La indumentaria obligaba a un atuendo social decoroso y a la ética de las nuevas apariencias se oponían ciertos mecanismos estamentales, centrados, al enfatizarse la categoría de notoriedad en costumbres convencionales, en la representación de una economía estática y un rígido código de sastrería impuesto por el estatus (Irigoyen y Giorgi 2008). Inscrito en la historia del cuerpo y de la imagen, sobre la base de esa jerarquía ideal, los discursos sobre la estética del vestido resultaban contradictorios, refinando una doctrina moderna sobre la modestia virtuosa que recodificaría los propios hábitos comunitarios -clamando por una decente contención y una actitud de dignidad en todo comportamiento externo, a la par, se promocionaban en Madrid las revistas que incluían figurines y patrones, como El periódico de las damas, El tocador o La luna26-. Los símbolos de un prestigioso vestuario se hacían patentes en la elocuencia de la distinción que, expresión interiorizada, también transmitía valores ideológicos. Aquel encuadre visual fue paradigma de su perpetuación cultural: la estima se basaba ya en un perfil público, en un retrato distintivo, en una uniformización formal, cuya codificación se correspondería con consciencias identificativas particularizadas y con vinculaciones simbólicas figurativas de la realidad que condicionaron la reputación popular al pulcro aspecto de sus portadores, cuando los ropajes contribuían a la contemplación de una honra que destilaba impacto higiénico, privilegio y virtud interior.
Su escenografía permite la formalización de una lectura social que, a través de la utilización del atavío, consolidaba unos rangos colectivos muy ostensibles, otorgando al traje un valor unificador de lo personal. Íntimamente ligado a esos preceptos visibles, todo favorecía la sistematización de su alcance e imperativo civilizatorio, reflejado en la pervivencia y mantenimiento de un discreto aura de probidad autoimpuesto bajo el patrón de la diferencia: una sencilla ambición textil convertida en dogma. Definidos sus teatrales dispositivos, se admitían usos identitarios plurales y complejos: en nombre de una muy cuidada caracterización vestimentaria, cabían tanto cualquier pobre anonimato como las expresiones de elegancia y subordinación a un perfil superior admirado.

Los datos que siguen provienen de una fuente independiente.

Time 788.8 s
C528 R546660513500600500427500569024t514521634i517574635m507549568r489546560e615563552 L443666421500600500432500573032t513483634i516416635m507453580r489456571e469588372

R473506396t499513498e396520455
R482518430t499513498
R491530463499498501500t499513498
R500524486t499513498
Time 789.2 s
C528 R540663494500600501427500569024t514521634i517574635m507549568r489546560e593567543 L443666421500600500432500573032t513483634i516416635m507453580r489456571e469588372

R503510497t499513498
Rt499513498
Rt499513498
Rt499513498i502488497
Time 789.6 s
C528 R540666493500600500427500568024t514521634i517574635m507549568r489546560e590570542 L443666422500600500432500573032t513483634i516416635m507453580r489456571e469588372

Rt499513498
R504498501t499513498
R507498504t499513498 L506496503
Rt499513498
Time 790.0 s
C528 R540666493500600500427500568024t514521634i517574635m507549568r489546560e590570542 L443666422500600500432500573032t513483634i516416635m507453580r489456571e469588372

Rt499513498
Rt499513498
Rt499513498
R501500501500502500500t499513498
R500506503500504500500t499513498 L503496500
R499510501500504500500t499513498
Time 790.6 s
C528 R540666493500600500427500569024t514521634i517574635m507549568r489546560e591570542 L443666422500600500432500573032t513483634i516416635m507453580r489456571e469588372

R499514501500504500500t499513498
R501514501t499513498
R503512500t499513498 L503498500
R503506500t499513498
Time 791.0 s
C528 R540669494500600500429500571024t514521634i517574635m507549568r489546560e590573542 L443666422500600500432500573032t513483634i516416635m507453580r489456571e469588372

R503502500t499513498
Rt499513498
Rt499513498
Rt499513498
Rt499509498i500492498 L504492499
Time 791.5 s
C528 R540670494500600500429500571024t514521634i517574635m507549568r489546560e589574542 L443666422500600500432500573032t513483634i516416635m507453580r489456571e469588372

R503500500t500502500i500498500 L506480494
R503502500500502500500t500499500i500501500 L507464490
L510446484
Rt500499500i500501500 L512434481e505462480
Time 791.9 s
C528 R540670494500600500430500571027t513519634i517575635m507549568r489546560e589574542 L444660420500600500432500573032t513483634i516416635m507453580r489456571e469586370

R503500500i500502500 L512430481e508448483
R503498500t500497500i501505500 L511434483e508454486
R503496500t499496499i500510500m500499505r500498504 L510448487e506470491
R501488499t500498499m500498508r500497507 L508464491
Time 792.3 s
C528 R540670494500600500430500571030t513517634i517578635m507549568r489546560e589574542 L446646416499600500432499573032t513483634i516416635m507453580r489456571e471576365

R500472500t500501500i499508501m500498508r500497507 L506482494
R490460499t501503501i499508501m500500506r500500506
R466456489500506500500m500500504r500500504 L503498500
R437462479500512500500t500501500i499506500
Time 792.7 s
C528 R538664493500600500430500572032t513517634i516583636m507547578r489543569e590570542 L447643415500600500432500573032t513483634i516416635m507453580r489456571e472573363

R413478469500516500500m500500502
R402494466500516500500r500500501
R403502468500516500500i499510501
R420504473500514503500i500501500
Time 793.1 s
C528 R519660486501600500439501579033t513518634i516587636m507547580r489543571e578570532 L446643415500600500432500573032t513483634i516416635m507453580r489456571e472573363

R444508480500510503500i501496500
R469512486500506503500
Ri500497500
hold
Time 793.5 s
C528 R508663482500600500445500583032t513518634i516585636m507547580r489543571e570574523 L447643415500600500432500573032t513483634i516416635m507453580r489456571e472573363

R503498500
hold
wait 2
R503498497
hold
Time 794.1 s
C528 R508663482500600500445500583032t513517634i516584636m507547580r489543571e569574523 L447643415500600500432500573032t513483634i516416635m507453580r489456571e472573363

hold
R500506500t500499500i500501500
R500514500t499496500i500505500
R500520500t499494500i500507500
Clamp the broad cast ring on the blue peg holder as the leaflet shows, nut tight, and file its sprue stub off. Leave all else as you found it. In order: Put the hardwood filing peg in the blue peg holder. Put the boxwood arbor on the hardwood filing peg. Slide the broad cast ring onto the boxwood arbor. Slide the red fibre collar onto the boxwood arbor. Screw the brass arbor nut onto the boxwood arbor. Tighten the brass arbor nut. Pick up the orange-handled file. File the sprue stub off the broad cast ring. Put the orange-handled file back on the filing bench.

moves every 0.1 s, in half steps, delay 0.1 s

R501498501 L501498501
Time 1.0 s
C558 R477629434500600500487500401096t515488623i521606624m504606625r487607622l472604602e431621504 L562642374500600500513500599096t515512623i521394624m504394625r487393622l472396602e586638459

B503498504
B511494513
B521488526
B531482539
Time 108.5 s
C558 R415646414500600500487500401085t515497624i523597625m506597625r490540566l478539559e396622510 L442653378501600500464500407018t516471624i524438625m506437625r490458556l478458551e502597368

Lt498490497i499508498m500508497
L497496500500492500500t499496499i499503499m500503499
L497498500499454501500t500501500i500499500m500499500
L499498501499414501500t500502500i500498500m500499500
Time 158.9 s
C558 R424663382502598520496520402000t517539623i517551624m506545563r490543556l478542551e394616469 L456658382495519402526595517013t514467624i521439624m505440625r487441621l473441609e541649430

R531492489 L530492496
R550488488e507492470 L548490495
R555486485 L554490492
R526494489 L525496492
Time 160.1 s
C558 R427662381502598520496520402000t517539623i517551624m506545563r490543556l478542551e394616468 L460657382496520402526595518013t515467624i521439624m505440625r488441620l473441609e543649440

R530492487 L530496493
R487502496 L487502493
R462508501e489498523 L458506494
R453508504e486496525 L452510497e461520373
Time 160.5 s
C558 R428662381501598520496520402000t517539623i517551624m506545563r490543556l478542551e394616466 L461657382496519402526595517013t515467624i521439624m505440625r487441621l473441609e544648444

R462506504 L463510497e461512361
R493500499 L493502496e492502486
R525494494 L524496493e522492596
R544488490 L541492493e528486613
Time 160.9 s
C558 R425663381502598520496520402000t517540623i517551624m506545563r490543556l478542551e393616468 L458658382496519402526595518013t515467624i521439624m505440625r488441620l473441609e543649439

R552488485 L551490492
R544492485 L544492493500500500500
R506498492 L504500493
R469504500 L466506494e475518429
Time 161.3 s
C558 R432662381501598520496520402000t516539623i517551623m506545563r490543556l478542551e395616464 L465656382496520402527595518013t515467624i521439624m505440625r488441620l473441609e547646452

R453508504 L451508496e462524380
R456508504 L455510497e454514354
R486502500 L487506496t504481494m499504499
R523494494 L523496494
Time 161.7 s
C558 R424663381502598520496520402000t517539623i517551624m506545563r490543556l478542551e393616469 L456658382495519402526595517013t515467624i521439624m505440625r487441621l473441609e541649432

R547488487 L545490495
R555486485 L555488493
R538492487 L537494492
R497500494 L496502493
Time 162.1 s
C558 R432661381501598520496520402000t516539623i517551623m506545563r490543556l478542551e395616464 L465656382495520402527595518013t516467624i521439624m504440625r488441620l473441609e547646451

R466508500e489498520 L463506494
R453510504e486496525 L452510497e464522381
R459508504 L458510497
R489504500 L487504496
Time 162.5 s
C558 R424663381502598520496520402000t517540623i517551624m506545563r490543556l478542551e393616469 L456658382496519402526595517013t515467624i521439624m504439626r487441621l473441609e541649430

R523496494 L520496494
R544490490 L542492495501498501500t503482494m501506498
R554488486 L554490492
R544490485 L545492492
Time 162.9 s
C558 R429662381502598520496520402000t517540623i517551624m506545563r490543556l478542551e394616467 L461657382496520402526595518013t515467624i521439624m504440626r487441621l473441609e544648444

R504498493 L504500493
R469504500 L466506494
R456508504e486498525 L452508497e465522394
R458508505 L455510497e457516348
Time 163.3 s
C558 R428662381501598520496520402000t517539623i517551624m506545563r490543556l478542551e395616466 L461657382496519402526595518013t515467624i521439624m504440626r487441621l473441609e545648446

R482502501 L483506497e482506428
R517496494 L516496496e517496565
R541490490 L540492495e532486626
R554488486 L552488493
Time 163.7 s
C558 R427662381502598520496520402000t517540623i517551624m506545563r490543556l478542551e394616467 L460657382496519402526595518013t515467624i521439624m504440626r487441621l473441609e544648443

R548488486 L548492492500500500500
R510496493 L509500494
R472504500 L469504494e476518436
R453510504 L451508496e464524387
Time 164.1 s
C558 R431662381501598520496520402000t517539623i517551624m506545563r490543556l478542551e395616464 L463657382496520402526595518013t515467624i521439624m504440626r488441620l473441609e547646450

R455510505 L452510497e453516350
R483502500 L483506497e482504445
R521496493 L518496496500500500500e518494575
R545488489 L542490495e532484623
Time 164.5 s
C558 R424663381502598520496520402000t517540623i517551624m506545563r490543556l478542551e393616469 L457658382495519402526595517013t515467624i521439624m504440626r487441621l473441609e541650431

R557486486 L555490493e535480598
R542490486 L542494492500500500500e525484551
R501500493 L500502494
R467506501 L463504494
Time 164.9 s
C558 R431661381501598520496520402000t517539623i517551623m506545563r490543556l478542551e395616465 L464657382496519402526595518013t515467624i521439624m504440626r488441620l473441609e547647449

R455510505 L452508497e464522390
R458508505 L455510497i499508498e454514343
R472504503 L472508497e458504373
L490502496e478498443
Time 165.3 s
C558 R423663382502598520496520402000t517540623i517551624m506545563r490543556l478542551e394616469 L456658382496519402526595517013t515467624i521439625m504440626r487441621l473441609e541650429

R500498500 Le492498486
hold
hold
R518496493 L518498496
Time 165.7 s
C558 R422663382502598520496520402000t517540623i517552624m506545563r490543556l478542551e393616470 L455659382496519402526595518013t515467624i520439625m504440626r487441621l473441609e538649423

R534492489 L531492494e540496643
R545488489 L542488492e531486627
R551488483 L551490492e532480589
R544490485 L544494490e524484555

Esta amplia revisión historiográfica, partiendo de fuentes notariales y utilizando numerosas investigaciones en curso sobre el conjunto iberoamericano en comparación con el devenir histórico peninsular, y aunque con enormes contrastes exhibidos espacial y cronológicamente, permite definir las líneas de trabajo presentes y futuras para reconstruir cómo las apariencias públicas lucidas por la indumentaria -desde el negro castellano al quimono asiático pasando por la cultura algodonera y las siluetas esclavas o indígenas- definieron los nexos civilizatorios vigentes a ambos lados del Atlántico.
El revestimiento de la vida cotidiana, fundamento de la historia cultural; el discernimiento de aquella civilización de la apariencia, a partir de las innovaciones de su cultura material y al hilo de las diferencias de hábitos, valores, vicios, creencias y modelos, imprescindible para comprender la estructura familiar y la evolución social.